Non è emersa neppure nessuna evidenza sul numero di ore settimanali necessarie per ottenere risultati significativi, anche se sembra che ci sia una correlazione positiva tra l’insieme degli interventi fatti con il minore e la sua famiglia e gli outcomes a breve termine. L’estrema eterogeneità dello spettro autistico impedisce di formulare un’indicazione standardizzata valida per tutti i soggetti. Anche altre linee guida internazionali concordano con le linee guida italiane e sottolineano l’importanza di non basare i trattamenti su un numero standard di ore al giorno o alla settimana, ma di offrire alle persone autistiche le più ampie opportunità nei contesti di vita quotidiana per facilitare i progressi e ridurre le difficoltà. Si tratta di interventi complessi, non riducibili ad una somministrazione quantificabile a priori, al di fuori del contesto di vita del soggetto.
A questo punto il quesito che emerge con forza riguarda proprio il ministero della Salute; non è semplice capire perché non abbia ritenuto soddisfacenti gli indirizzi contenuti dalle linee guida elaborate nel 2023, giunti dopo oltre 12 anni dalla loro prima formulazione (ottobre 2011) e dopo 9 anni dalla esplicita richiesta della legge 134/2015 sull’autismo, 18 agosto 2015, articolo 2: “L’Istituto superiore di sanità aggiorna le Linee guida sul trattamento dei disturbi dello spettro autistico in tutte le età della vita sulla base dell’evoluzione delle conoscenze fisiopatologiche e terapeutiche derivanti dalla letteratura scientifica e dalle buone pratiche nazionali ed internazionali”.

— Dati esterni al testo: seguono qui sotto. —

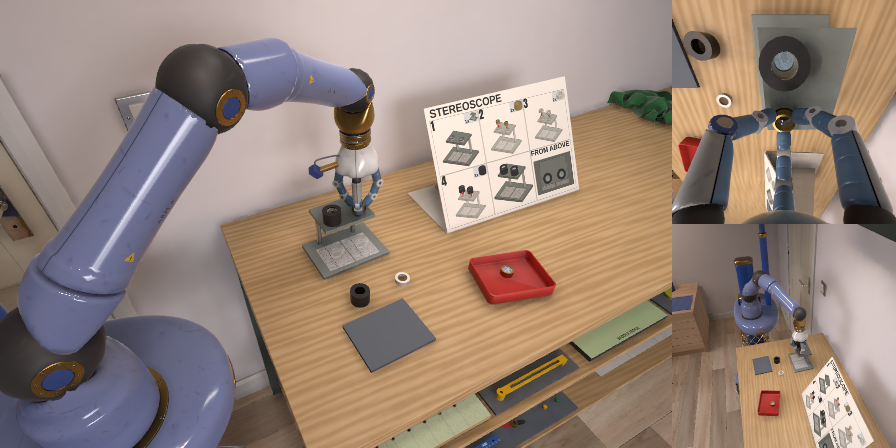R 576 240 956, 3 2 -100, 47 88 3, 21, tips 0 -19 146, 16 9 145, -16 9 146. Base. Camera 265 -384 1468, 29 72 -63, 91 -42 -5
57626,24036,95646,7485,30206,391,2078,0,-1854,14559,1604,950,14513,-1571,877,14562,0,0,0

È la domanda che si pongono molte famiglie afferenti alle più diverse associazioni sorte in questi anni a tutela dei diritti e degli interessi dei propri figli; desiderose di esercitare il loro diritto di scelta non solo riguardo al metodo, ma anche riguardo alle figure dei professionisti con cui debbono interfacciarsi quotidianamente. Ciò che chiedono è che venga superata la disomogeneità dei sistemi regionali; che ci sia un personale competente e preparato a scuola e nei vari centri di abilitazione-riabilitazione; che sia garantita la presa in carico e la continuità dei diversi professionisti, a cominciare dal NPI, perché nel trascorrere degli anni si possano valutare gli effettivi progressi compiuti dal soggetto; e che la copertura economica di trattamenti lunghi e complessi venga assicurata in modo adeguato ai bisogni di ognuno, secondo una logica di rete che faciliti interdisciplinarietà e interprofessionalità.

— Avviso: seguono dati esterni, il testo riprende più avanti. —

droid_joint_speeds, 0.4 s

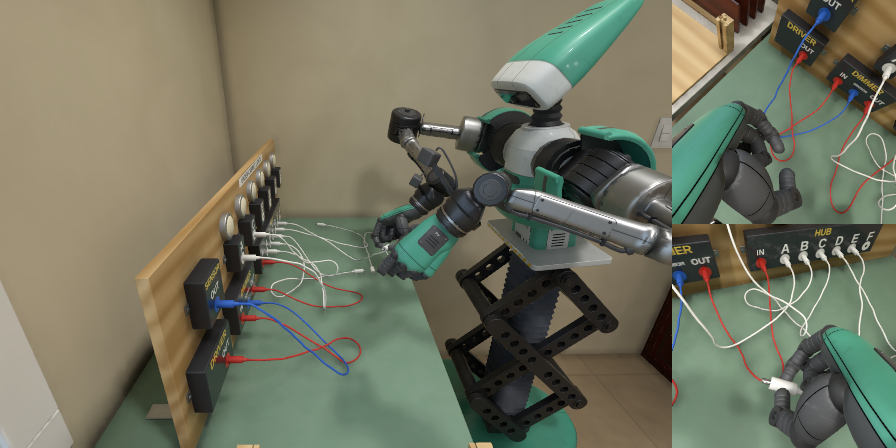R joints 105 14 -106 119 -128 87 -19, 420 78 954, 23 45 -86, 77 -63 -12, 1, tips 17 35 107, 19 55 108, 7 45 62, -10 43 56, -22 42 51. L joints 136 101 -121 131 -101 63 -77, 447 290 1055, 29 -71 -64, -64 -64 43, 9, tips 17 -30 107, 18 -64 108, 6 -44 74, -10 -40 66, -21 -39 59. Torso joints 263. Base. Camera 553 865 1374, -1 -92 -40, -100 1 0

Senza dimenticare che occorre rilanciare una ricerca scientifica che abbia il coraggio di tornare a porsi la domanda sulle cause dell’autismo, tuttora avvolte in un mistero in cui è difficile penetrare. Perché di autismo sappiamo ancora poco: abbiamo molte domande e poche risposte sull’efficacia delle metodologie di intervento e sui mezzi più idonei da utilizzare necessari, ma praticamente nessuna risposta soddisfacente sulle cause e sui perché. Ed è su questo aspetto che vorremo un più deciso ed efficace intervento del ministero: che si tratti di cause genetiche, epigenetiche, immunologiche o autoimmuni e metaboliche, serve una task force in grado di definire gli aspetti eziopatogenetici di una condizione – ad alcuni non piace chiamarla patologia – che comunque si sta diffondendo sempre più. Prossimo appuntamento la Giornata internazionale della consapevolezza dell’autismo, e speriamo che per allora il ministero offra risposte concrete.